Jeanette from Australia on January 26, 2010:

Excellent! I may have to try this.

Jennifer P Tanabe from Red Hook, NY on January 09, 2010:

Great job! Even I could follow these wonderful directions - now all I have to do is make them.

Cynthia Sylvestermouse from United States on January 07, 2010:

Just had to stop back by on my first day as a Squid Angel and Bless this wonderful lens!

myraggededge on November 30, 2009:

I think this would make a great present for my hubby! And they'd be great as Christmas decorations made out of some kind of shiny metallic material.

Faye Rutledge from Concord VA on November 21, 2009:

These would make great Christmas favors for women! And, they're so simple! I'm going to send this link to my 11 year old granddaughter...she loves crafts.

Dreadmoc on November 20, 2009:


Jimmie Quick from Memphis, TN, USA on November 20, 2009:

Wow. I never thought of making these. A great tutorial. Crystal clear!

Heather Burns from Wexford, Ireland on November 10, 2009:

I used to make these too. very nice!

Patricia on October 26, 2009:

Who knew? Great lens on how to make a scrubbie! Well done lens! I love the picture showing how to do it.

Deb Kingsbury from Flagstaff, Arizona on October 25, 2009:

This is so neat. I love the layout and the step-by-step photos and instructions. What a cool idea!

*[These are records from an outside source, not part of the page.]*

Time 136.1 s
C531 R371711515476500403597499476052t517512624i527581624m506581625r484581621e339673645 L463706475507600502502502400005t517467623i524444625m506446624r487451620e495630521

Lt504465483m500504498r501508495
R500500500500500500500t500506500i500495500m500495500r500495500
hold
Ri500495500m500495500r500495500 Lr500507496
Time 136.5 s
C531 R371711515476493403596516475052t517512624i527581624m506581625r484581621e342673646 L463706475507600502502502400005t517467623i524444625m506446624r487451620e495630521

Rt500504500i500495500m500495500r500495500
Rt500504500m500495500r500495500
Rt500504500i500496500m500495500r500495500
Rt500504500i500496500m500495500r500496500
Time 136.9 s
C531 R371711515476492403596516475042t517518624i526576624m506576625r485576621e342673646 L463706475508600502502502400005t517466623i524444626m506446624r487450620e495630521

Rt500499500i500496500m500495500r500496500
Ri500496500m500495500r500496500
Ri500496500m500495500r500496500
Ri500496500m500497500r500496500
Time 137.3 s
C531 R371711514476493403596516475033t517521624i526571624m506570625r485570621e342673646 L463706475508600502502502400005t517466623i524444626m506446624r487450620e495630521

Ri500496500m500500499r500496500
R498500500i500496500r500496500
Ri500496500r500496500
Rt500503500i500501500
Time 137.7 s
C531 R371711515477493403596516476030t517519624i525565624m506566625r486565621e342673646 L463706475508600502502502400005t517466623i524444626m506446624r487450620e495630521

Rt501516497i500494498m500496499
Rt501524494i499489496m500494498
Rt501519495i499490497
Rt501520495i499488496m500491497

pkmcr from Cheshire UK on October 25, 2009:

What a fantastic step by step guide to doing that!

Bambi Watson on October 24, 2009:


Cynthia Sylvestermouse from United States on October 24, 2009:

This is a wonderful idea and a fabulous DIY lens! You instructions are excellent! I can't help but laugh. They look like bath sponges:)

SpellOutloud on October 24, 2009:

You did an excellent job documenting each step. Being a visual learner, I appreciate all the photos. Nice lens!

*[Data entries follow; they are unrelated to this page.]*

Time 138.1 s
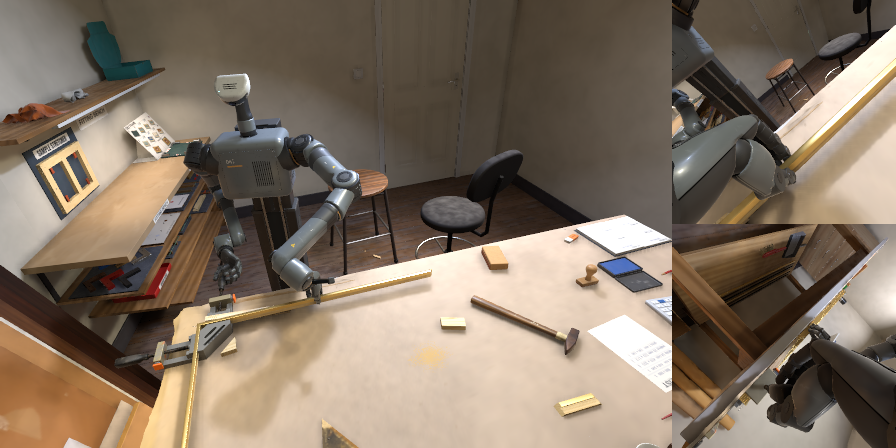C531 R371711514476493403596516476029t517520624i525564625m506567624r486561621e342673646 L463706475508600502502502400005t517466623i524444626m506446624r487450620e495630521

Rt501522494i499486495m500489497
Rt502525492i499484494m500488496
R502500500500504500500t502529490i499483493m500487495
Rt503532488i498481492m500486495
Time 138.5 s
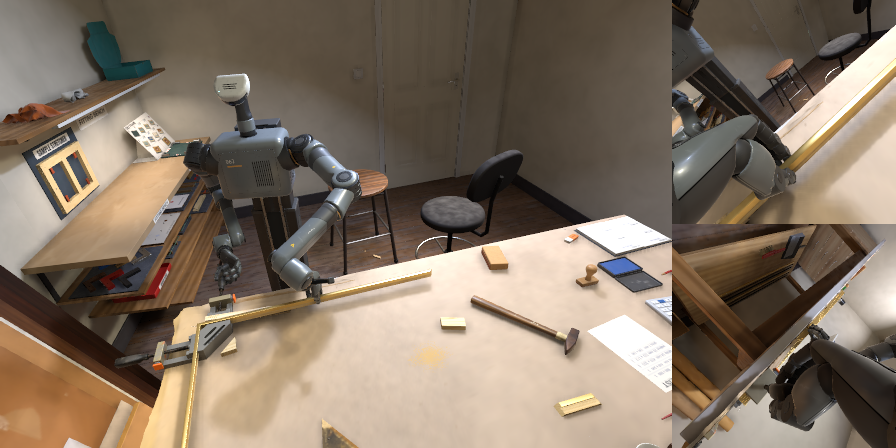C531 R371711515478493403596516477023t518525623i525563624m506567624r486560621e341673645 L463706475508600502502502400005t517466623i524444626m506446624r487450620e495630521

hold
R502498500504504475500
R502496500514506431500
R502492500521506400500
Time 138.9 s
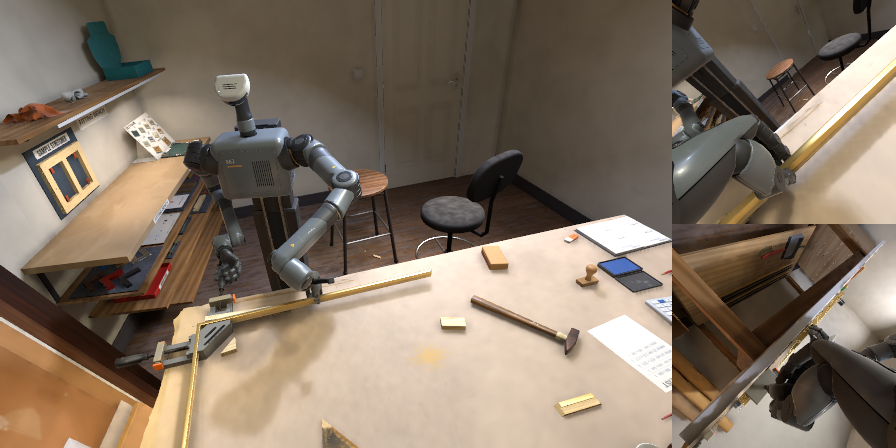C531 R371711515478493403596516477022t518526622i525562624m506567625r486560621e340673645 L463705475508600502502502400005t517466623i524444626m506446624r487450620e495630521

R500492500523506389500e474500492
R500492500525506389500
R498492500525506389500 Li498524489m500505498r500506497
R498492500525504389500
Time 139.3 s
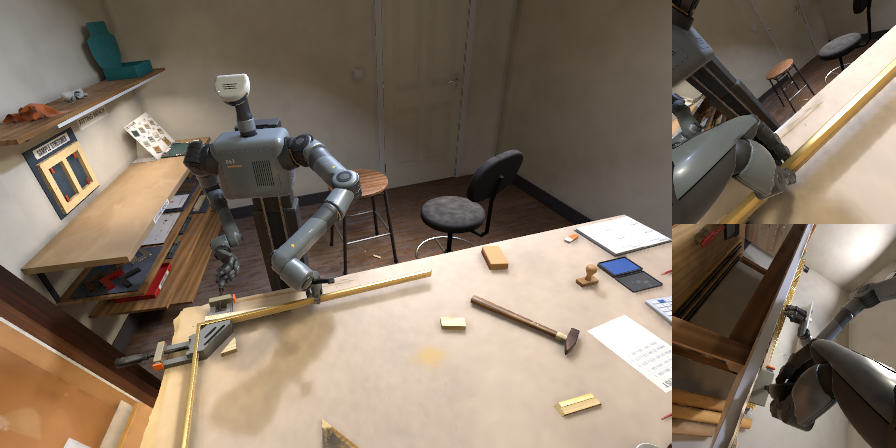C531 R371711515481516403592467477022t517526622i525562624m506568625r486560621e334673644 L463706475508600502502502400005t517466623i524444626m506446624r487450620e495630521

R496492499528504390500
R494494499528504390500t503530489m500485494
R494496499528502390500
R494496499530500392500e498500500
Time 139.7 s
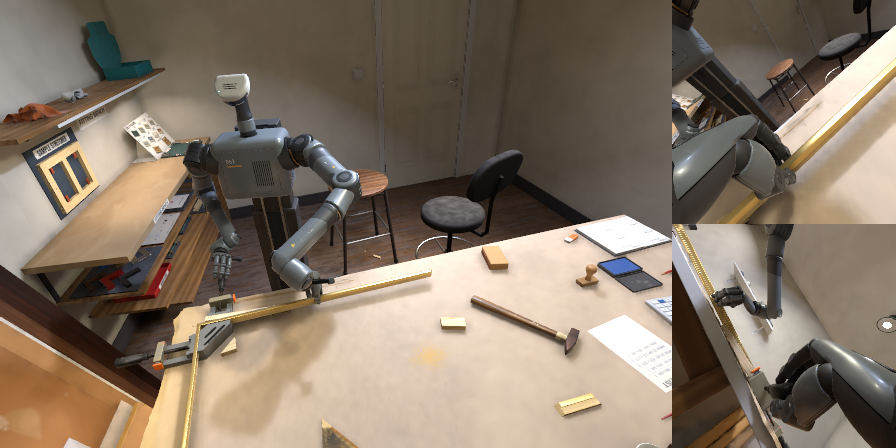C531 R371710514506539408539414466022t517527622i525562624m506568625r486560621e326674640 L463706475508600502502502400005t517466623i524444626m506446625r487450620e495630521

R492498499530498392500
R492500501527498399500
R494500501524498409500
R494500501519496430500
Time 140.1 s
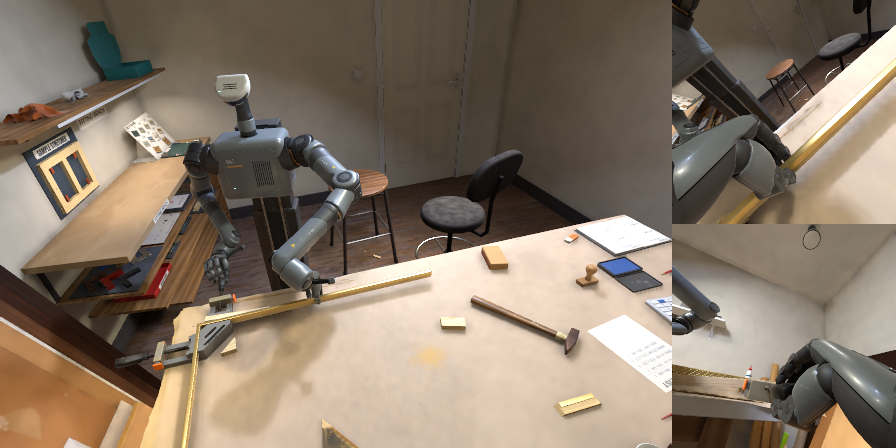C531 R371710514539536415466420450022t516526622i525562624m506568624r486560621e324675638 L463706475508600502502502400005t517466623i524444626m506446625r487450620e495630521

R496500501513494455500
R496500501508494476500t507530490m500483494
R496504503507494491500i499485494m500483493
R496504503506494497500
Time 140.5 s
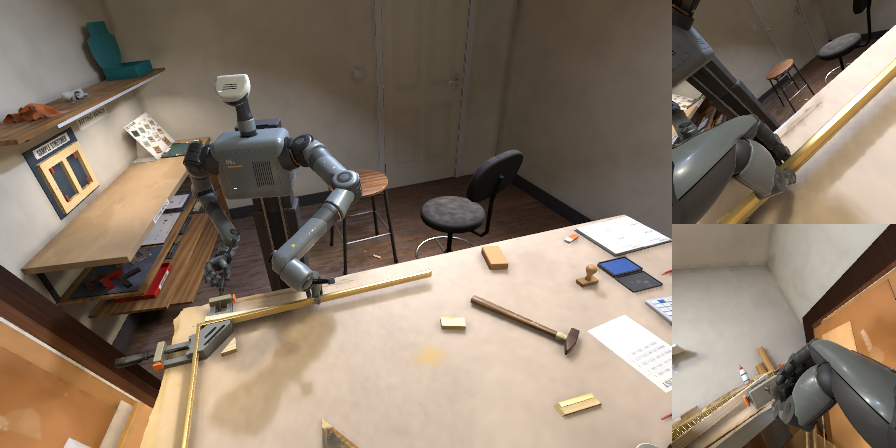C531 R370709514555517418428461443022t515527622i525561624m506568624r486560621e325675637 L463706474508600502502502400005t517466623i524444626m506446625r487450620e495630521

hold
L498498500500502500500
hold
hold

AlisonMeacham on October 24, 2009:

An excellent idea. This is such a good 'how to' lens. Squid Angel Blessings to you

Nancy Tate Hellams from Pendleton, SC on October 24, 2009:

Great instructional lens. I think I could even follow these instructions. The pictures are great.

HorseAndPony LM on October 23, 2009:

I love these. We use to make little bunnies out of yarn this way. What a great idea.